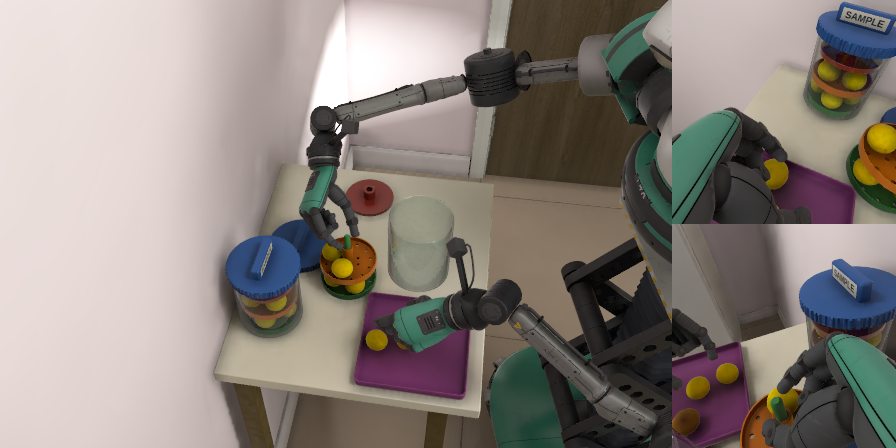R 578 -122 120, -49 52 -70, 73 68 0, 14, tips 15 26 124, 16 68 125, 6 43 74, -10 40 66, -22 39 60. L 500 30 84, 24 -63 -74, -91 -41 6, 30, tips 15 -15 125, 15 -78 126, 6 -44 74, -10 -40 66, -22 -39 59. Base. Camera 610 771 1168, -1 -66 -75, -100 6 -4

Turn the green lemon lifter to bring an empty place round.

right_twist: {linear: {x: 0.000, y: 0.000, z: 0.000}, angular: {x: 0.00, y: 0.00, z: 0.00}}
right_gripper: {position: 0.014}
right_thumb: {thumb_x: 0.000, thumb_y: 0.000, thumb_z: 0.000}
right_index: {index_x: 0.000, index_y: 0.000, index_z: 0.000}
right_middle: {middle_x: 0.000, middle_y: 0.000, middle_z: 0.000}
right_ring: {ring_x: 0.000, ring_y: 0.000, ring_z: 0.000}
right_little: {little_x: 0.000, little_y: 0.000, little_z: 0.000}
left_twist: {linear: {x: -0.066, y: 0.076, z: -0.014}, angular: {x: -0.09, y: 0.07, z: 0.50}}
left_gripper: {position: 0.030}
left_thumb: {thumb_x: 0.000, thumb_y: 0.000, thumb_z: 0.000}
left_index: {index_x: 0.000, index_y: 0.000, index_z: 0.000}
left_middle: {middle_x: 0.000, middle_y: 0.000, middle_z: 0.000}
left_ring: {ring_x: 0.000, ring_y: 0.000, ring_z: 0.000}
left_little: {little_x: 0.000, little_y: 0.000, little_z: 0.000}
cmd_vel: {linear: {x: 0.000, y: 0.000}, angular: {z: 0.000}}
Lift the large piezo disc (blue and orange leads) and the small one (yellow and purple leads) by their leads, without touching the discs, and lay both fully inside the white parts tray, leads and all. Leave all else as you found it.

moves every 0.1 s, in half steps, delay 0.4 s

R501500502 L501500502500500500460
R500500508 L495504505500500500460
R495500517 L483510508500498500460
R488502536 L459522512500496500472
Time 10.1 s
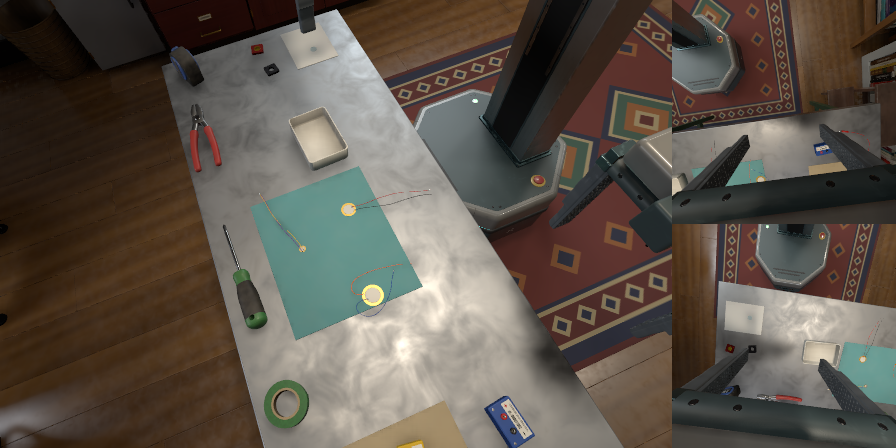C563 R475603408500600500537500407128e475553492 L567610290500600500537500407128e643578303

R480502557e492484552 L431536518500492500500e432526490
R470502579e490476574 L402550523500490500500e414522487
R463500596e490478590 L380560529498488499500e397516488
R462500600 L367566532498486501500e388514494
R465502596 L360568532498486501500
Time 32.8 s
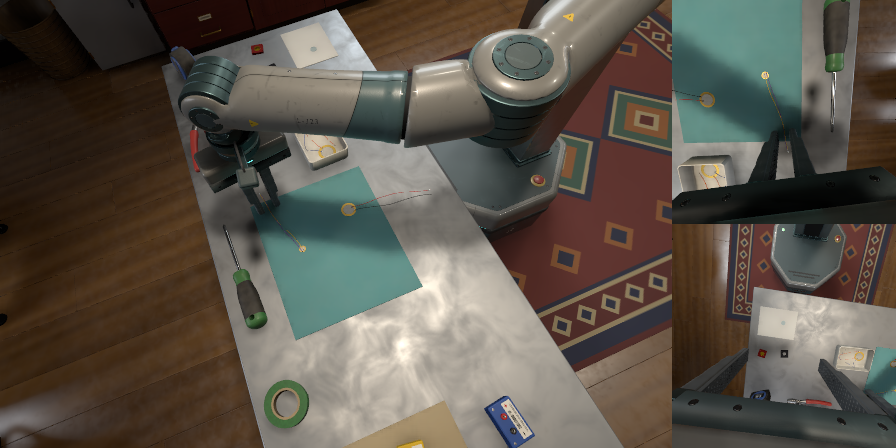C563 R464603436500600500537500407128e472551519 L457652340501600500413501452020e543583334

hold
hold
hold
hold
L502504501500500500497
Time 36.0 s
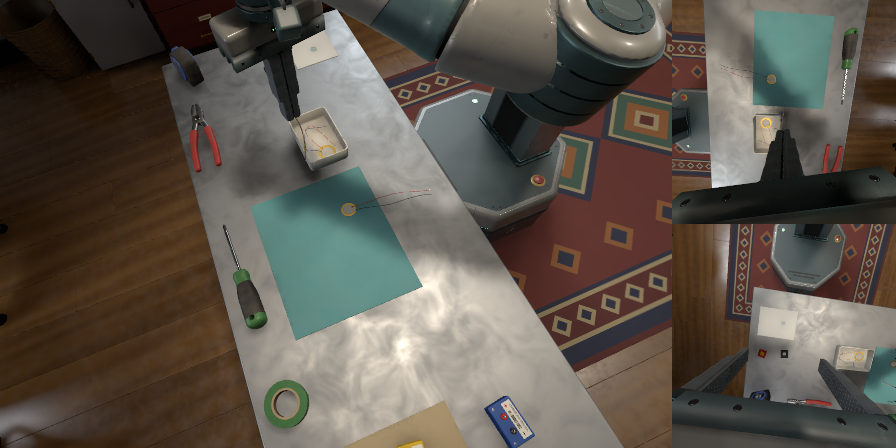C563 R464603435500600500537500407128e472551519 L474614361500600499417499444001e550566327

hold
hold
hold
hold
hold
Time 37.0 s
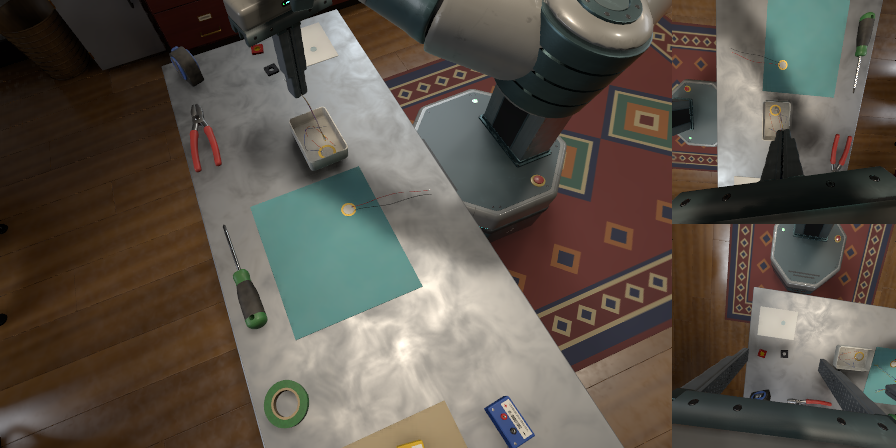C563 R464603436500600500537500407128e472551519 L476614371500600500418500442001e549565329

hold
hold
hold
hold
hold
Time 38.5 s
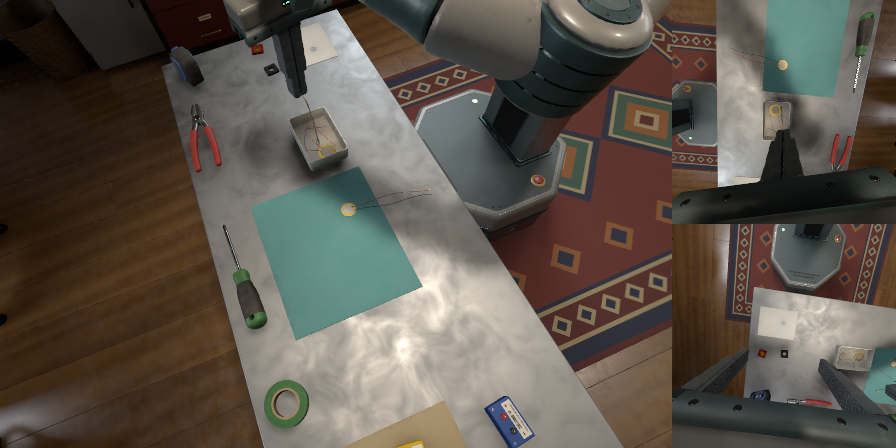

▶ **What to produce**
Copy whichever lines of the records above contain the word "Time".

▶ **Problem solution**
Time 10.1 s
Time 32.8 s
Time 36.0 s
Time 37.0 s
Time 38.5 s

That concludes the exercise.